To be candid, no objective observer who personally witnessed the pogroms by Northerners in the 1950s and 60s against Ndigbo and the wanton destruction of lives and property in Biafra by the Nigerian military during the war, or reads about them in well-researched historical source materials, would blame the Igbo and their immediate neighbours for believing strongly that Northerners wanted to conquer and subjugate them perpetually. Sometimes when I think about the causes of the Biafran war and its tearful devastating repercussions on Igboland, some perplexing questions pop up in my mind with pulsating urgency.

First, why did Northern leaders who for several years had been threatening secession and at the peace conference of 1966 initially supported the idea that Nigeria should be a confederation of semi-autonomous regions suddenly change strategy, to the extent of overwhelmingly backing the use of military force to compel Eastern region to remain in Nigeria?

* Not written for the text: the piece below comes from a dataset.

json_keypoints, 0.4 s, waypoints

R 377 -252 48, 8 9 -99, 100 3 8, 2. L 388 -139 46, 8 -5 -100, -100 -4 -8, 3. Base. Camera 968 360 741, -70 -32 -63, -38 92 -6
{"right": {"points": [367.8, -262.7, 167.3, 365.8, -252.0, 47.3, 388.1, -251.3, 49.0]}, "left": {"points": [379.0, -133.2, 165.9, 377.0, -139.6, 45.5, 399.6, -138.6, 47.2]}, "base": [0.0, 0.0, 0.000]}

As a corollary, why was Lt. Col. Gowon who on August 1, 1966 wanted to announce secession of Northern Nigeria less than a year afterwards eager to kill and destroy to “keep Nigeria one”? What is actually responsible for Gowon’s hasty decision to employ military force less than two months after the East seceded, without really allowing enough time for exploring and exhausting peaceful alternatives? Why did Britain and the United States of America, self-styled bastions of liberty and democracy, support Nigeria instead of the fledgling Republic of Biafra, considering that the latter was necessitated by the urgent desire of Easterners to assert their right to self-preservation and self-determination in the face of atrocious human rights abuses?

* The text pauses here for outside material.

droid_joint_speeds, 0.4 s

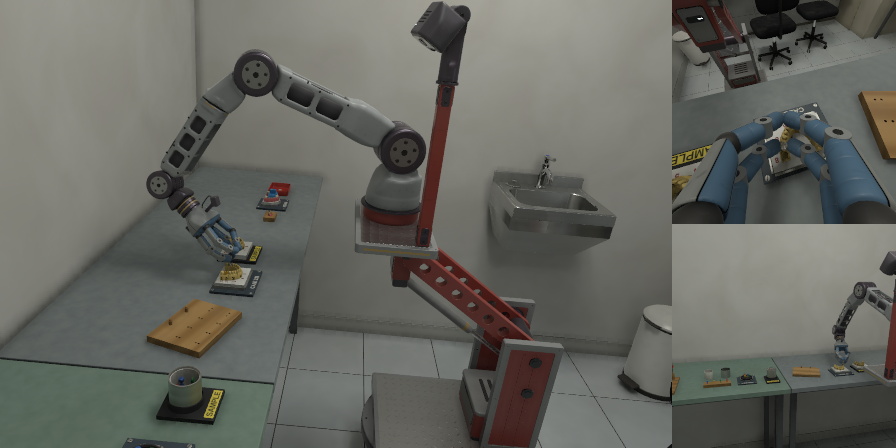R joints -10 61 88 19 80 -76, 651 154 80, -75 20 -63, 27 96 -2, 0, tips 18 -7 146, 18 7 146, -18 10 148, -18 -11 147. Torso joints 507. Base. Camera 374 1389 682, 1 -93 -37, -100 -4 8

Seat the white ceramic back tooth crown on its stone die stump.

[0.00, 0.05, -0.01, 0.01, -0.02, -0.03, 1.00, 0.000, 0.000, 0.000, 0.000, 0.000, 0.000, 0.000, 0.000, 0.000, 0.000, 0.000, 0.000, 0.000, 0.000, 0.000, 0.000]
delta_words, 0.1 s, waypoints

After the war, what prevented Gen. Gowon’s administration from harnessing the creative ingenuity of Biafran scientists, engineers and technologists for industrial and technological advancement of the country? How can the Igbo be truly integrated into Nigeria when there is a deliberate unofficial policy dating back to Gowon’s government of concealing embarrassing truths about the war, and plain refusal to deal with the question of genocide against Biafrans? If indeed the civil war was meant to keep Nigeria one, why did successive military administrations deliberately mismanage the issue of abandoned property and deploy devious boundary adjustments to emasculate Igboland by ceding a reasonable number of communities in Igbo speaking states to non-Igbo states?
Why is it that despite the havoc done to the concept of ‘One Nigeria’ by pachydermatous ethnic irredentists and religious zealots from 1950 to 1967 many influential politicians are still using the same warped logic of ethnic and religious exclusiveness in their quest for elective positions? I will explore answers to these questions sometime in the future. Suffice it to say, however, that given the scientific and technological ingenuity displayed by Biafran engineers and scientists, collapse of the secessionist attempt robbed Black Africa the opportunity of hosting a truly self-reliant and virile nation which could have seriously challenged the white supremacist fallacies of Western imperialism. Now, forty-three years after the guns went silent, the troubling conclusion from our very brief sketch of Nigerian history, I am afraid, is that Nigerians, especially the ruling elite, have yet to learn appropriate lessons from the mistakes of our past leaders.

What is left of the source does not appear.